Structured data tactics (Schema.org), therefore, are not mere “decorations” used to generate rich snippets. They are one of the easiest ways to connect your project’s knowledge graph with the knowledge graphs of search engines.
I hope I am making myself clear: some tasks traditionally called “technical SEO” (as if it were a different type of SEO) are simply tactics belonging to a strategy. You can include server optimizations, page code, and other “technical” criteria in this category.
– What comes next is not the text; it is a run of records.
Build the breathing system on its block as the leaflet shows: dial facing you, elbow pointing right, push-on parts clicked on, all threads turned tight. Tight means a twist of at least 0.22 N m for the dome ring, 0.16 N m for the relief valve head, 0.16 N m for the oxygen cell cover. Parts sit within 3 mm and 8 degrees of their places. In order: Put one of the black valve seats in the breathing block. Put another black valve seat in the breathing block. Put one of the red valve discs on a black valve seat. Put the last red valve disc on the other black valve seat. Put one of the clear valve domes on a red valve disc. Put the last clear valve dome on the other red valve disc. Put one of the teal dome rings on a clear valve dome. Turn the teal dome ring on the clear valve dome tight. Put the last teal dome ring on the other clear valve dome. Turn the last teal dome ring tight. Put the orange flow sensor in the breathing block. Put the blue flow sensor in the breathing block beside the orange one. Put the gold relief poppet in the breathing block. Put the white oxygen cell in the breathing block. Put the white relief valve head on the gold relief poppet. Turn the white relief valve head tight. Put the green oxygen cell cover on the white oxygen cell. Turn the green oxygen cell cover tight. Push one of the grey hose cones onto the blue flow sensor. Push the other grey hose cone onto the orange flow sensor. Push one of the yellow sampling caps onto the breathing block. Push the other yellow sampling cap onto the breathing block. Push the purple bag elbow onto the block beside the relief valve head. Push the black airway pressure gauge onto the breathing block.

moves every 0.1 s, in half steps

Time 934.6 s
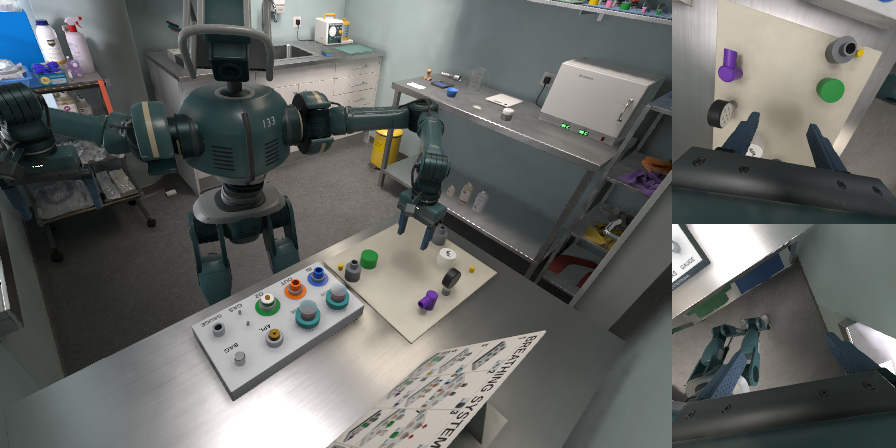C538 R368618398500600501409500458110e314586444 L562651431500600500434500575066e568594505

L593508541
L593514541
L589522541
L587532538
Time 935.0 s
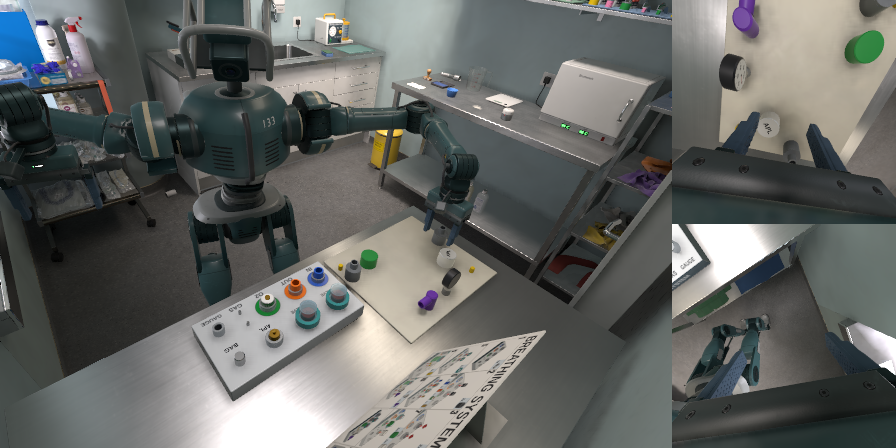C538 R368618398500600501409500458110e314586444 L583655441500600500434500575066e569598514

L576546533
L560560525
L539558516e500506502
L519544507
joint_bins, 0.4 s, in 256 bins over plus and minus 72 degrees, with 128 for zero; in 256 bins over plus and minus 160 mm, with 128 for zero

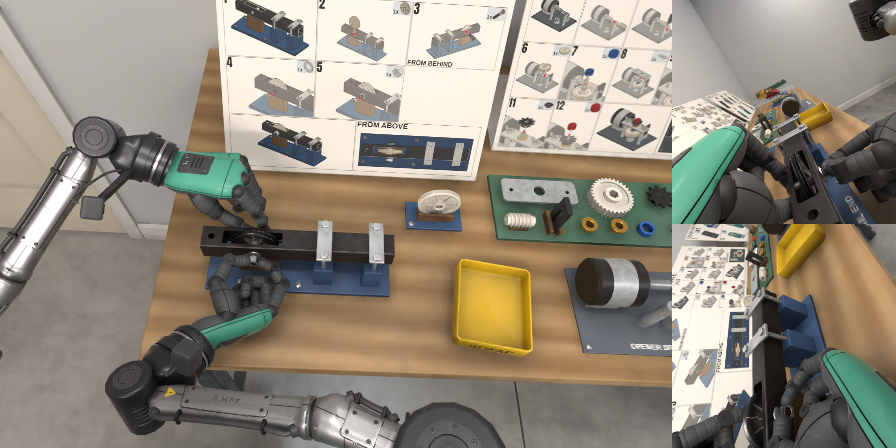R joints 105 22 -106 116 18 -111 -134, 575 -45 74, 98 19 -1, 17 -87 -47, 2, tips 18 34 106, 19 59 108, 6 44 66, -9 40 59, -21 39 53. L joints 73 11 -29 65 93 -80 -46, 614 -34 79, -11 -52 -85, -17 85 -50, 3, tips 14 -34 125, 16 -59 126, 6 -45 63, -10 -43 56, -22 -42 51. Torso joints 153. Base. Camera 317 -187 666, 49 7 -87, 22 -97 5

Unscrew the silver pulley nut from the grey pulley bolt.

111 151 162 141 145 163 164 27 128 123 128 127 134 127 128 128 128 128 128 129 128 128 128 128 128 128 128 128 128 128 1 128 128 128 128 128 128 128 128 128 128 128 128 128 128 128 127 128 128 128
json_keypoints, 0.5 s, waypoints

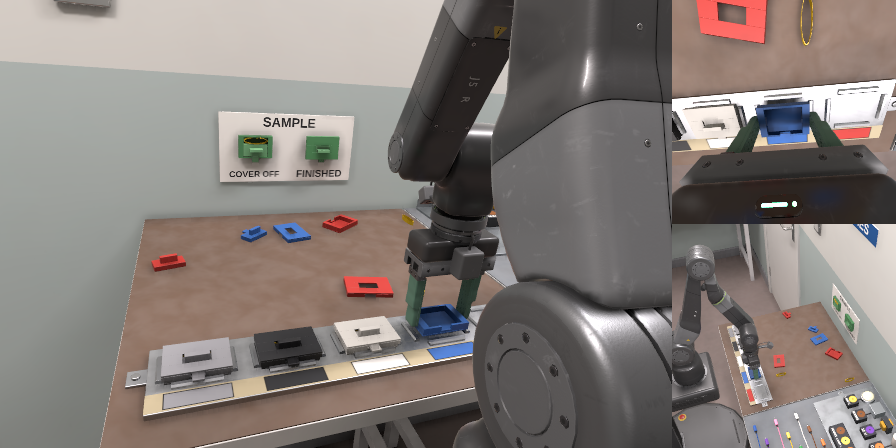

The SEO specialist as an architect of meanings
The right tools for SEO are not found just in a browser tab or a monthly SaaS subscription; they reside in your organizational capacity, your critical thinking, and a solid theoretical foundation, which I sought in Library Science.
In my view, the future demands an SEO professional who is an architect of meanings—someone who understands that optimizing for search engines is actually optimizing human and machine understanding of information.
I invite you to move beyond the surface of automated tools and “more of the same” spreadsheets. Create your own workflow or use someone else’s, but reflect on the changing search landscape, know your audience, and research how they search for what you offer. This is the most permanent point of SEO: people continue to ask trillions of questions every day, everywhere, in the most varied ways possible.
Your best strategy is to know these people, and the perfect tactic is to answer those questions.